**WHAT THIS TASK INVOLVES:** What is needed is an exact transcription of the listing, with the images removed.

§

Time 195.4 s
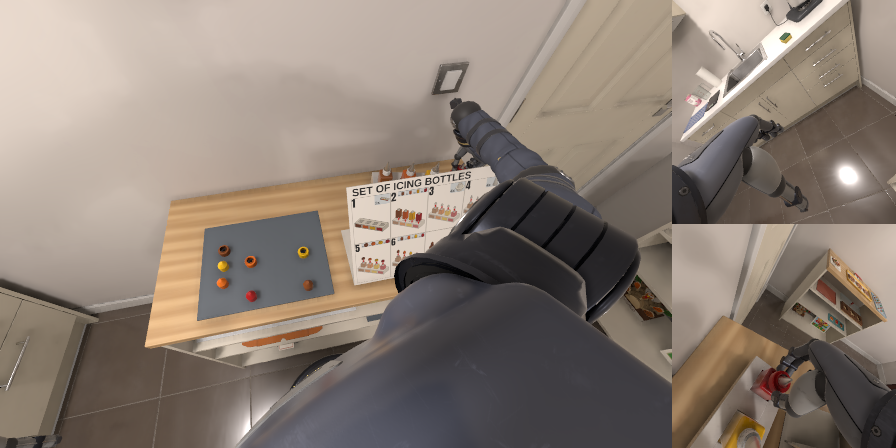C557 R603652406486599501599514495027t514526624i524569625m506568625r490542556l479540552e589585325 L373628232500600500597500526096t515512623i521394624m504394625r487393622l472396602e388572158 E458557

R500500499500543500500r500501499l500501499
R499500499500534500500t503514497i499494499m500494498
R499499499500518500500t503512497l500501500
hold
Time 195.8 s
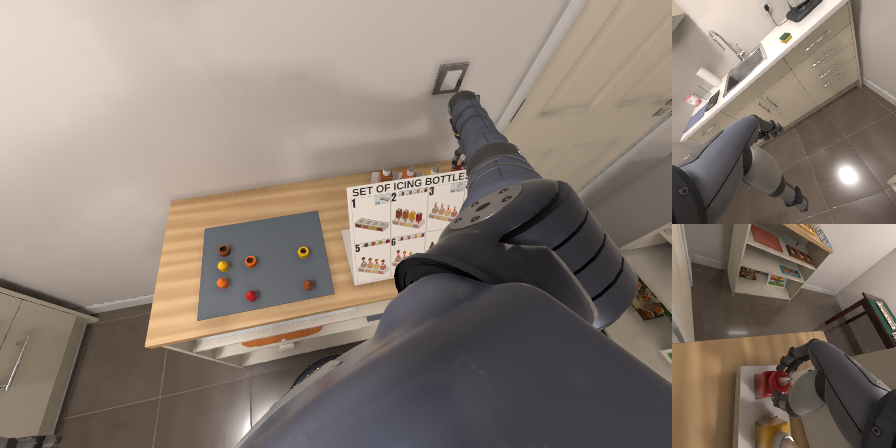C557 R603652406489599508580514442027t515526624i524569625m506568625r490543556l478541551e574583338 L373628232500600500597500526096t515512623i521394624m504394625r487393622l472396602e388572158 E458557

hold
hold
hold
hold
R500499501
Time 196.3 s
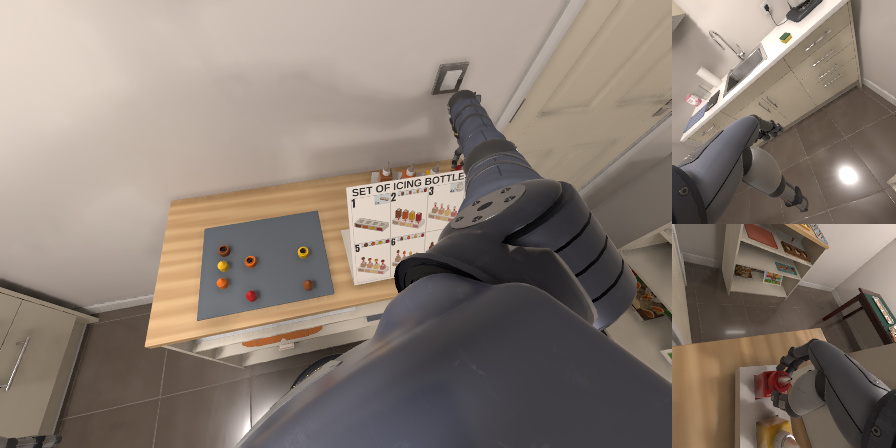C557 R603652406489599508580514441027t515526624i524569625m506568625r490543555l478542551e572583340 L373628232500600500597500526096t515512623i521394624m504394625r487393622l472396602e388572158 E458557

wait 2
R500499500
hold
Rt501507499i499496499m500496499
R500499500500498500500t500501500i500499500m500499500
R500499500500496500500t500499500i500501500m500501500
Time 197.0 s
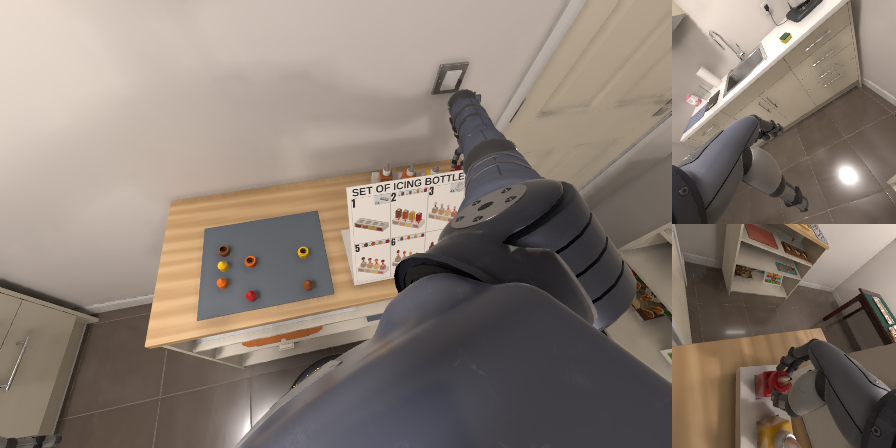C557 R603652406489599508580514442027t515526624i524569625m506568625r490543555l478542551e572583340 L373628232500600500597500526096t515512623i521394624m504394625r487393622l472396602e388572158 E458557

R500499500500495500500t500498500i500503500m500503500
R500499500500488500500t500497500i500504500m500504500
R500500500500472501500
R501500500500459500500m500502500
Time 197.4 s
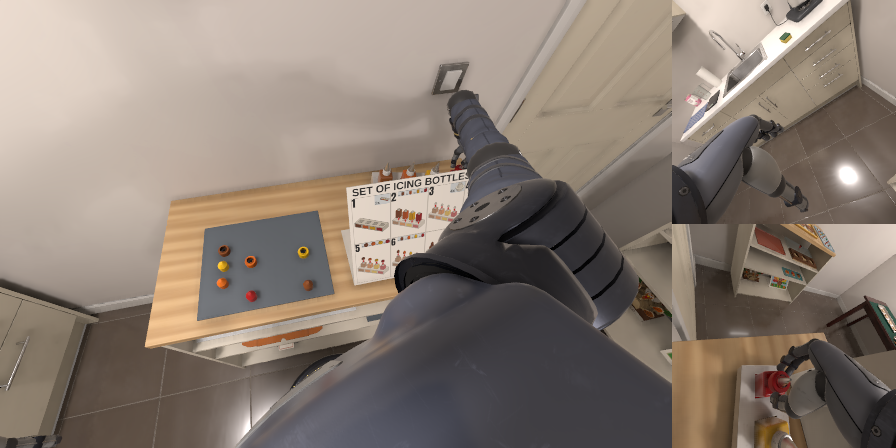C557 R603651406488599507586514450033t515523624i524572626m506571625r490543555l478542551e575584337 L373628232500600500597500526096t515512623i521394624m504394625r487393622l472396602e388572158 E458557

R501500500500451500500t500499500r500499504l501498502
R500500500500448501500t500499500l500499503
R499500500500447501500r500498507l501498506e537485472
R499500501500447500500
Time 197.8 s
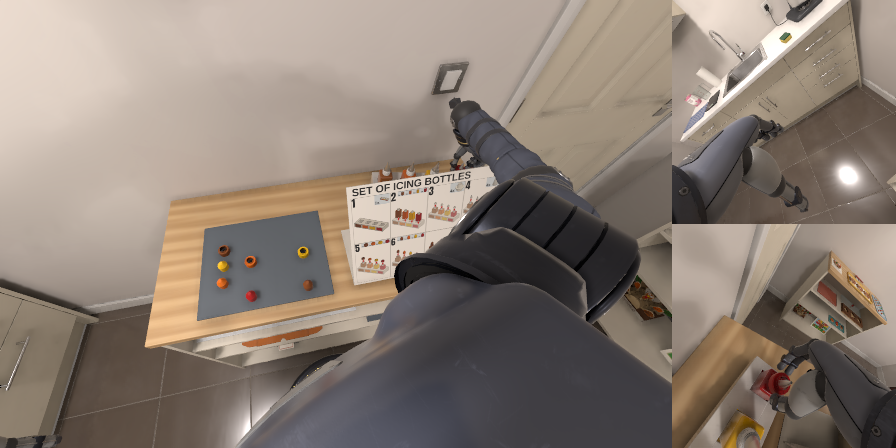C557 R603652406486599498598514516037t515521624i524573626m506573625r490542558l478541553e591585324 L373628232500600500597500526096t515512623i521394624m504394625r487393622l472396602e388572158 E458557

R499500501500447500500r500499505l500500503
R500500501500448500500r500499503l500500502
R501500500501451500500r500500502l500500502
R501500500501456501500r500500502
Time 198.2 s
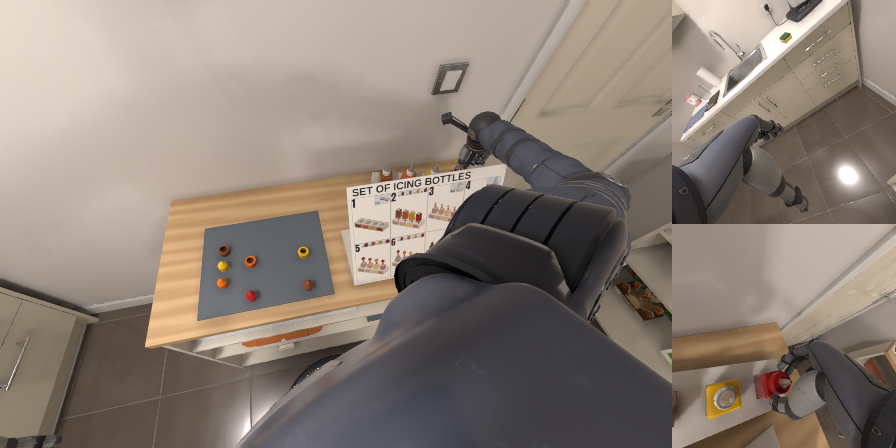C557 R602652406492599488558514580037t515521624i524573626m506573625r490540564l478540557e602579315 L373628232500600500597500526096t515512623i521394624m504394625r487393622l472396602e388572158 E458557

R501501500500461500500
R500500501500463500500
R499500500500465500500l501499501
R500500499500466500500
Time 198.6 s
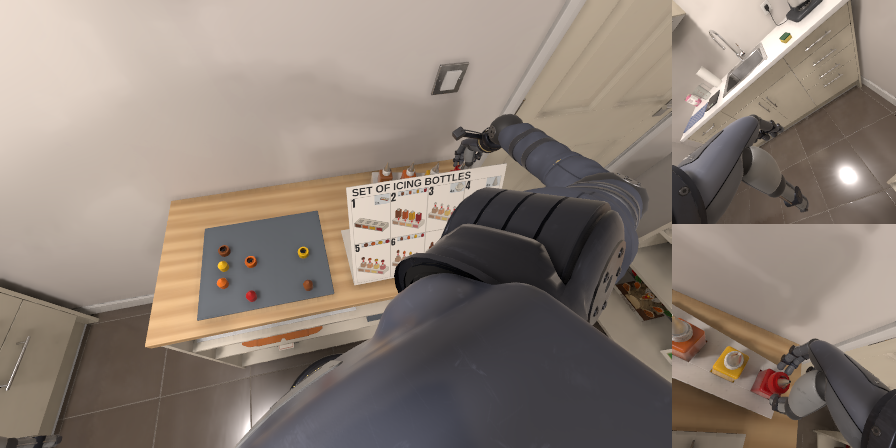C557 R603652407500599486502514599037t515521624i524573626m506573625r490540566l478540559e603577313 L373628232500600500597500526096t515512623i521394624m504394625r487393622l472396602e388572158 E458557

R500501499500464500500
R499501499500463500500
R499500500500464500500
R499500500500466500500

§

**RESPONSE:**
Time 195.4 s
C557 R603652406486599501599514495027t514526624i524569625m506568625r490542556l479540552e589585325 L373628232500600500597500526096t515512623i521394624m504394625r487393622l472396602e388572158 E458557

R500500499500543500500r500501499l500501499
R499500499500534500500t503514497i499494499m500494498
R499499499500518500500t503512497l500501500
hold
Time 195.8 s
C557 R603652406489599508580514442027t515526624i524569625m506568625r490543556l478541551e574583338 L373628232500600500597500526096t515512623i521394624m504394625r487393622l472396602e388572158 E458557

hold
hold
hold
hold
R500499501
Time 196.3 s
C557 R603652406489599508580514441027t515526624i524569625m506568625r490543555l478542551e572583340 L373628232500600500597500526096t515512623i521394624m504394625r487393622l472396602e388572158 E458557

wait 2
R500499500
hold
Rt501507499i499496499m500496499
R500499500500498500500t500501500i500499500m500499500
R500499500500496500500t500499500i500501500m500501500
Time 197.0 s
C557 R603652406489599508580514442027t515526624i524569625m506568625r490543555l478542551e572583340 L373628232500600500597500526096t515512623i521394624m504394625r487393622l472396602e388572158 E458557

R500499500500495500500t500498500i500503500m500503500
R500499500500488500500t500497500i500504500m500504500
R500500500500472501500
R501500500500459500500m500502500
Time 197.4 s
C557 R603651406488599507586514450033t515523624i524572626m506571625r490543555l478542551e575584337 L373628232500600500597500526096t515512623i521394624m504394625r487393622l472396602e388572158 E458557

R501500500500451500500t500499500r500499504l501498502
R500500500500448501500t500499500l500499503
R499500500500447501500r500498507l501498506e537485472
R499500501500447500500
Time 197.8 s
C557 R603652406486599498598514516037t515521624i524573626m506573625r490542558l478541553e591585324 L373628232500600500597500526096t515512623i521394624m504394625r487393622l472396602e388572158 E458557

R499500501500447500500r500499505l500500503
R500500501500448500500r500499503l500500502
R501500500501451500500r500500502l500500502
R501500500501456501500r500500502
Time 198.2 s
C557 R602652406492599488558514580037t515521624i524573626m506573625r490540564l478540557e602579315 L373628232500600500597500526096t515512623i521394624m504394625r487393622l472396602e388572158 E458557

R501501500500461500500
R500500501500463500500
R499500500500465500500l501499501
R500500499500466500500
Time 198.6 s
C557 R603652407500599486502514599037t515521624i524573626m506573625r490540566l478540559e603577313 L373628232500600500597500526096t515512623i521394624m504394625r487393622l472396602e388572158 E458557

R500501499500464500500
R499501499500463500500
R499500500500464500500
R499500500500466500500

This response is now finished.